Bette pursed her lips.
With a sigh, Kara let her arms fall away from her stomach and slowly peeled up the hem of her shirt to show the already deep purple bruise on her abdomen. "Anyway, if I was human… I wouldn't have survived. Not much can hurt me here so..."
Hesitantly, Bette stepped forward. Her hand reached out to touch, as if to verify the bruise was real, but she caught herself, arm dropping limply to her side. "You… okay. That's… that's real. I did that. I didn't kill you." Her eyes widened. "I didn't kill you…" she repeated to herself.
"Nope! And that's why I think one day you can touch People again!" Bette's eyes snapped back to hers, walls starting to close in again. Kara continued quickly, to say all the things she couldn't before, "when I first landed I couldn't control my own strength. The yellow sun makes me more powerful than I was on my planet. Everything felt like paper. I… Rao I broke so much of Eliza's furniture… I was terrified to touch anyone. I broke my first boyfriend's nose!"
Bette's lips twitched a little.
"It felt impossible. Like I'd break everything and couldn't control it. But I kept trying and trying and eventually… I got a cat. Streaky. And I pet him and he purred and it was the best day of my life at that point."

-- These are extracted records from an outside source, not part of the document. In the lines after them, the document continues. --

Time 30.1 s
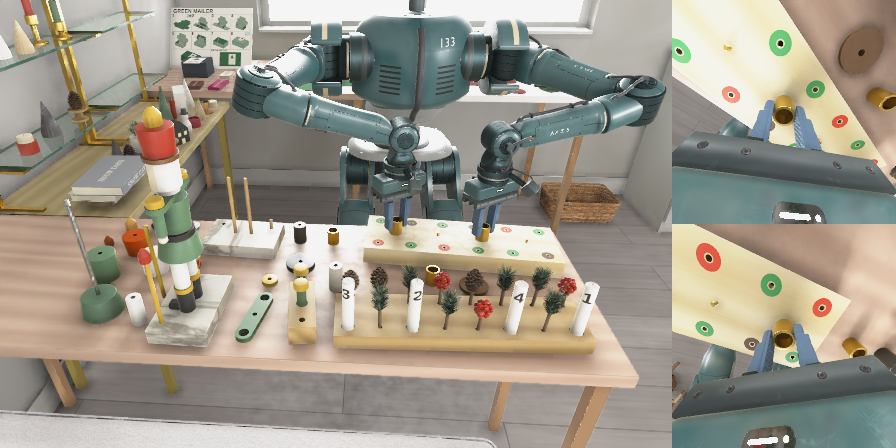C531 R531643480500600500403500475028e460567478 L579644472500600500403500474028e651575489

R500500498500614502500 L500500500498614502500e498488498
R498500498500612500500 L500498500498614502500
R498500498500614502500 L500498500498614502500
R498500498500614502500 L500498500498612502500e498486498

"It's not about control Kara… it's…"
"Maybe you just haven't had an environment you feel safe trying in." She deflated, looking down at her hands. "I couldn't make any progress while I still felt terrible about breaking Eliza's stuff. But she bought me a bunch of plates on day and told me to have at it in the yard and… I just want to help you try, Bette. Make somewhere safe for you to try and maybe, maybe one day you'll be able to control it. Explosions can be good, you know? If they're controlled. Combustion engines… "

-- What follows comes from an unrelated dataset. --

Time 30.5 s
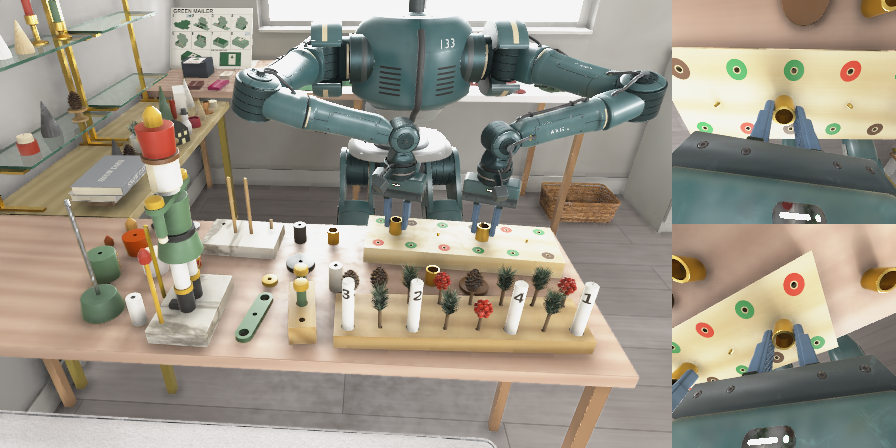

Bette shot her a look and Kara rubbed the back of her neck sheepishly. Rao, she still wanted to tell her about the possibility of genetic modification to help, but she felt awful just… pushing the issue without knowing that it could be done. She wouldn't play with Bette's hope like that again.
"So… what to you say? We've got this saying on my planet. El Mayarah. Stronger together?"
"Alright," Bette said, her voice a little thick. "El Mayarah. I want to get better."
Kara pulled her into a hug, squeezing her firmly, squeezing all the promises she could into her. They would figure this out. Bette stiffened; her hands held far from Kara, but nothing exploded, and she slowly relaxed into the hug, melting even. "El Mayarah. I'm gonna call a friend. She can help you disappear. And probably destroy Eiling too, now that I think about it. You rest." She pulled back just far enough to point toward the couch.
"I couldn't-"
Kara only pointed again as she pulled out her phone and pressed the contact pinned to the top. "Felicity! Hi!"